Хоть руки и дрожали от напряжения и нетерпения, я сделал подход по всем правилам: тщательно подкрался, высмотрел низом, куда лает Мишка, и, осторожно выглянув из-за дерева, долго шарил глазами по высоченной елке. Глухаря на ней не было: обычно его огромное черное туловище хорошо выделяется на фоне хвои. Но Мишка лаял с остервенением, морда его была устремлена в одну точку. В конце концов я вышел из-за укрытия и, уже обходя осторожно ель, разглядел беличий хвост, свисающий с лапины на самой макушке. Стрелять белку не хотелось: едва ли «дошел» еще мех, но Мишкины усилия надо было как-нибудь вознаградить, и я, отойдя подальше от дерева, чтобы не портить сильно шкурку, поднял ружье...
Все происшедшее потом запечатлелось в памяти кадрами комедийного фильма с драматическим финалом. Сначала я увидел, что белка падает. Следующий кадр: она почему-то в пасти у Мишки и тот смотрит на меня, весело скаля зубы. Потом я не терпящим возражений тоном кричу ему: «Фу, фу!», но Мишкина пасть делает глотательное движение, и хвост белки исчезает за двумя рядами великолепных, оскаленных в смехе собачьих зубов. Затем я страшно злюсь на Мишку и бегаю за ним с хворостиной...
В ту осень я больше не брал его на охоту. Да он и сам не стремился. И когда я с ружьем на плече спозаранок проходил мимо взвоза, под которым он обычно спал, Мишка чуть приподнимал голову, сонно открывал глаза и начинал сладко потягиваться, выказывая полное равнодушие. А однажды дал выволочку какой-то деревенской собачонке, которая за мной увязалась. Это меня и возмутило и развеселило: «Надо же, ни себе, ни другим!..»
— ...Зосимка подкараулил, да и треснул Мишку слегой по загривку.— Дядя Коля скрипит чешуей, запивает жигулевским.

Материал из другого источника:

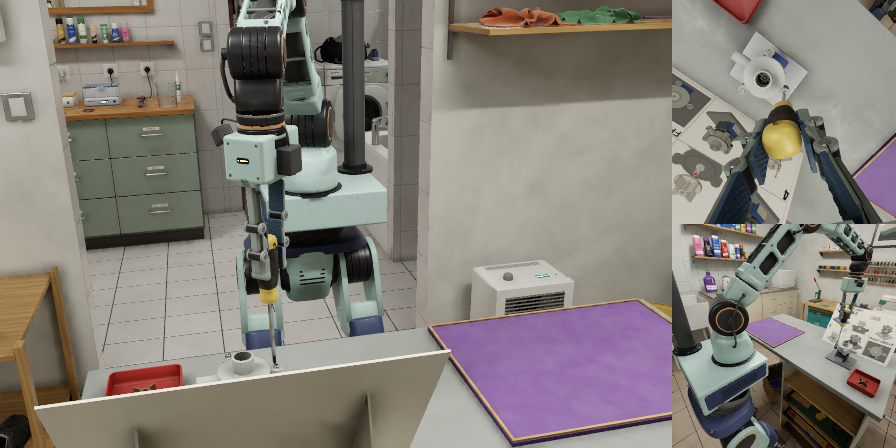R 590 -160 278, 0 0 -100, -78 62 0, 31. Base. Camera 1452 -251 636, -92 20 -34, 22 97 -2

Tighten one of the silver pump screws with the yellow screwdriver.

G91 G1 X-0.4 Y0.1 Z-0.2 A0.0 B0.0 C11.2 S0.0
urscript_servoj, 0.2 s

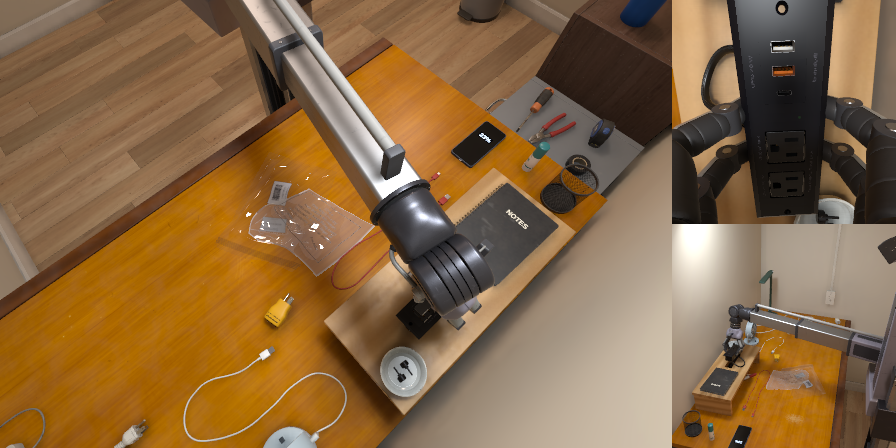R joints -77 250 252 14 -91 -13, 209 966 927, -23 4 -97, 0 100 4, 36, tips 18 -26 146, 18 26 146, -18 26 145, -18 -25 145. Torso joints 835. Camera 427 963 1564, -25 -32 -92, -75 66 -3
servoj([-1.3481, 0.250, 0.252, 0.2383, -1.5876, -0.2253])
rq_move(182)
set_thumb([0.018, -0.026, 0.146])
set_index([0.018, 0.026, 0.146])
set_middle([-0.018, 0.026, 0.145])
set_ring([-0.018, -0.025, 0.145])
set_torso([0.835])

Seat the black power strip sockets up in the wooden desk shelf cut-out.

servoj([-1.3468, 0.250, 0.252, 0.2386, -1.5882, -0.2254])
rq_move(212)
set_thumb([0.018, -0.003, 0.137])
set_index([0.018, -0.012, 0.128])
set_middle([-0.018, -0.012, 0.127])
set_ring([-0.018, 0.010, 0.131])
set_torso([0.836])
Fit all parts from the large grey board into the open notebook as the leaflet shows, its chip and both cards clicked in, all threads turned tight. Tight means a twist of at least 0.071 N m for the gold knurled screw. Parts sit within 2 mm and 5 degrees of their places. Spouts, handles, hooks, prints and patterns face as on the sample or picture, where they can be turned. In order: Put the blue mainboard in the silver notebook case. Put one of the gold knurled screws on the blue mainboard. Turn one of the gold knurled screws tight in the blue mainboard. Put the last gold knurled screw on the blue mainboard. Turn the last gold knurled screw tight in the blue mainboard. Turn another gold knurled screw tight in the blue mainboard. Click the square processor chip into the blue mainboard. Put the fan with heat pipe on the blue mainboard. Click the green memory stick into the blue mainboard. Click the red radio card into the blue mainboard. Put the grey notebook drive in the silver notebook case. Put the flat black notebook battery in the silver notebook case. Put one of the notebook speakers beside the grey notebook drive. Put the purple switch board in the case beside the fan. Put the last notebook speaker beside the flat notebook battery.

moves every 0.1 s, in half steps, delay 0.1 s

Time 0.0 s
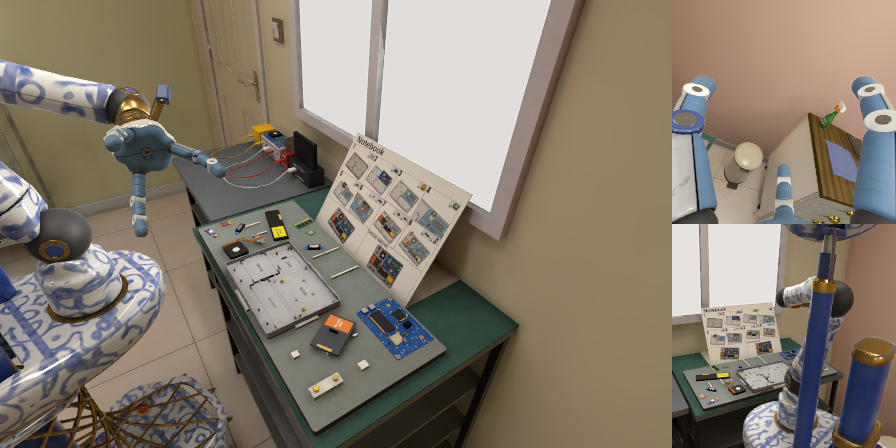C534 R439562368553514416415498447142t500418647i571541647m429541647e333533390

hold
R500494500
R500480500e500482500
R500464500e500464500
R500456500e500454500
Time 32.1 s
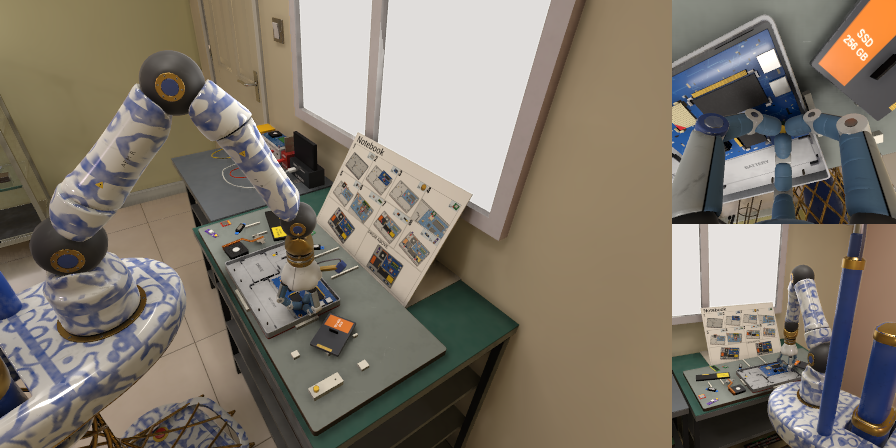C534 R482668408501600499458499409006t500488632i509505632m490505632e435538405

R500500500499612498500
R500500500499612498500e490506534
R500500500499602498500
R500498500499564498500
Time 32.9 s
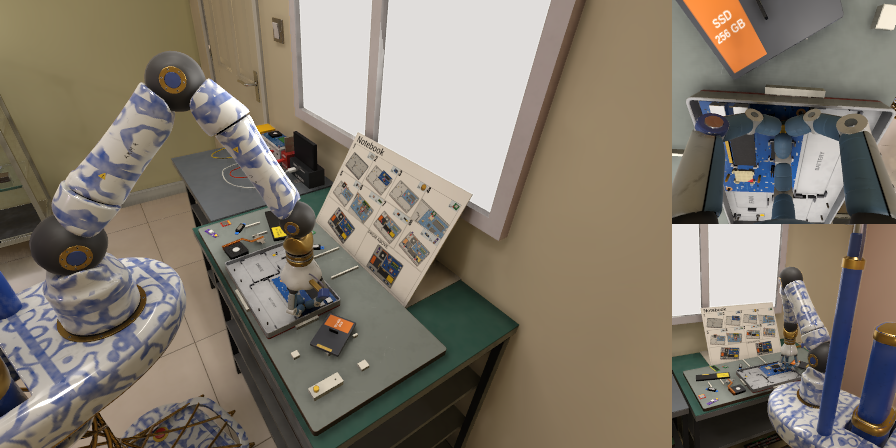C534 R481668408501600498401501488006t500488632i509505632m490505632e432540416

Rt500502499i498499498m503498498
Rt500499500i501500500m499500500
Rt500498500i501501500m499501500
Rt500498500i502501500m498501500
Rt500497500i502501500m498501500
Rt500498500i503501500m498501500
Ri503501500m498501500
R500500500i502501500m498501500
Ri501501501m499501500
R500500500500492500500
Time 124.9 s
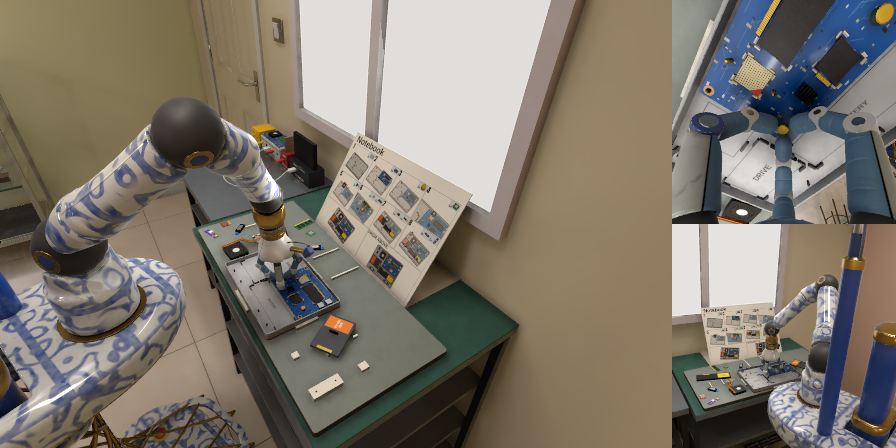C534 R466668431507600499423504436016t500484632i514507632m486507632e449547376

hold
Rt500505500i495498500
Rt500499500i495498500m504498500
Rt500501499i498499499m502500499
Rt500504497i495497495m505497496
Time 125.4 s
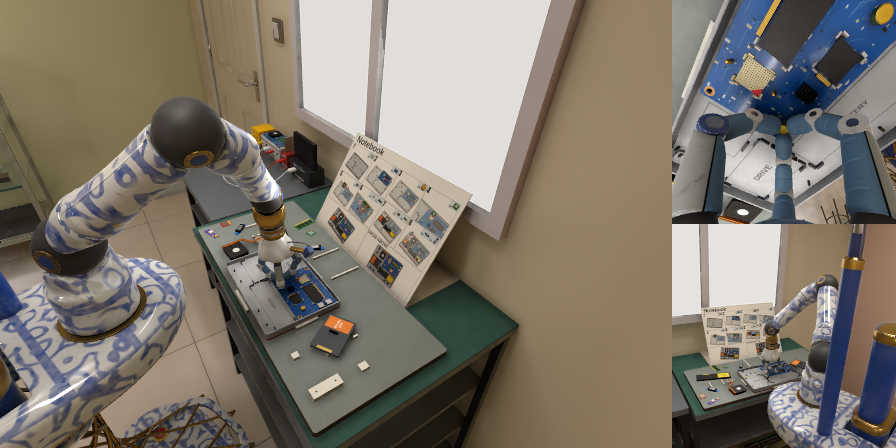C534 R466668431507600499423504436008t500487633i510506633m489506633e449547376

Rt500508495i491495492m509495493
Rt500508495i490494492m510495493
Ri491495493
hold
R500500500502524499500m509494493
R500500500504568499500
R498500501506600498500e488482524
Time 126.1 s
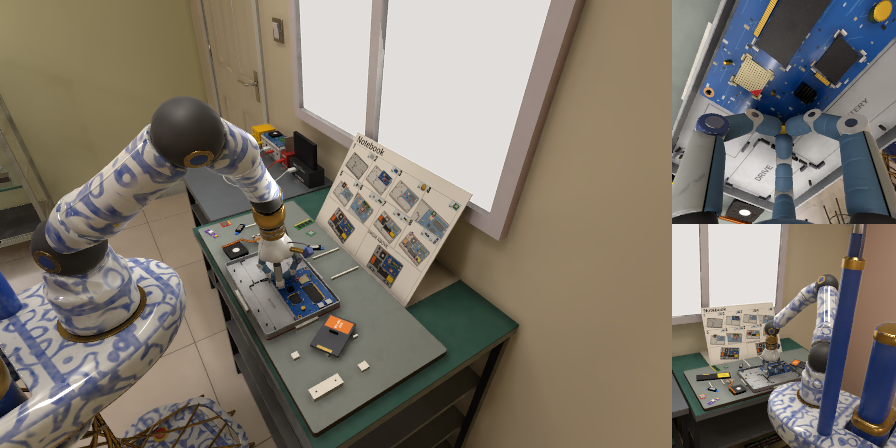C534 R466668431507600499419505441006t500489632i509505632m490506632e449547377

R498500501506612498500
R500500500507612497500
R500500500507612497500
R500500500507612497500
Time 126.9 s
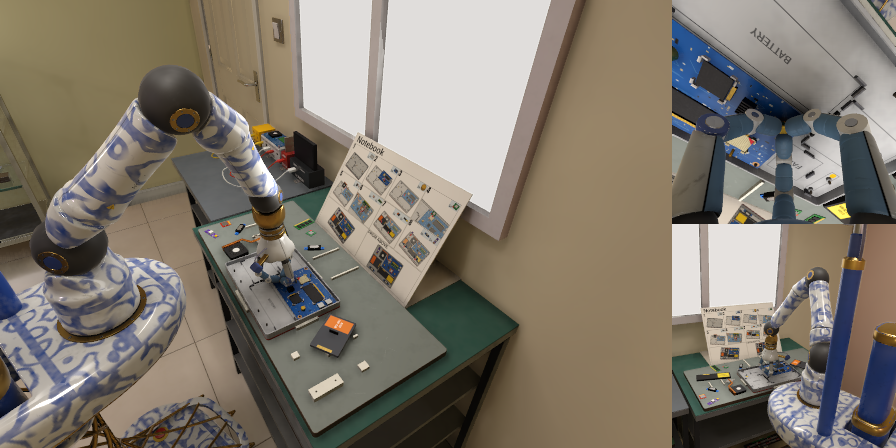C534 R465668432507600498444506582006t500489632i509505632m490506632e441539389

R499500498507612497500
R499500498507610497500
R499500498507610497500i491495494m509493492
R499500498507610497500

Остренький кадык его при этом бойко бегает по длинной, давно уже не бритой шее, словно поршень заборного насоса.— Заболел псина. Лежит на повети да стонет, лежит да стонет. Из уха у ево потекло, провонял совсем. Ну, я думаю, куды дальше? Да и Афия, женка моя, востребовала: «Изведи, и все!» Ну куды дальше? Дальше некуды.
Соседу в тягость разговор о Мишке и, со смаком хлопнув о стол очередной пустой бутылкой, он решительно встряхивает плечами.
— Ну чего все об ем да об ем. Чего было... Давай, сусед, обо што другое покалякаем.
Ни о чем другом мне с дядей Колей говорить сейчас не хочется, и я будто не замечаю его решимости.
— А лечить, выхаживать как-нибудь ты его не пробовал?
Дядя Коля кипятится, похоже, всерьез.
— Ну, Василий, ну как ты не понимаешь! Он же провонял весь, а Афия пристала: «Изведи да изведи!»
Я понимаю, что мои вопросы о Мишке сейчас некстати, что нельзя так с соседом, что можно обо всем узнать и потом, постепенно, когда обживусь, но нервничание Николая Семеновича мне доставляет в эти минуты непонятное удовлетворение.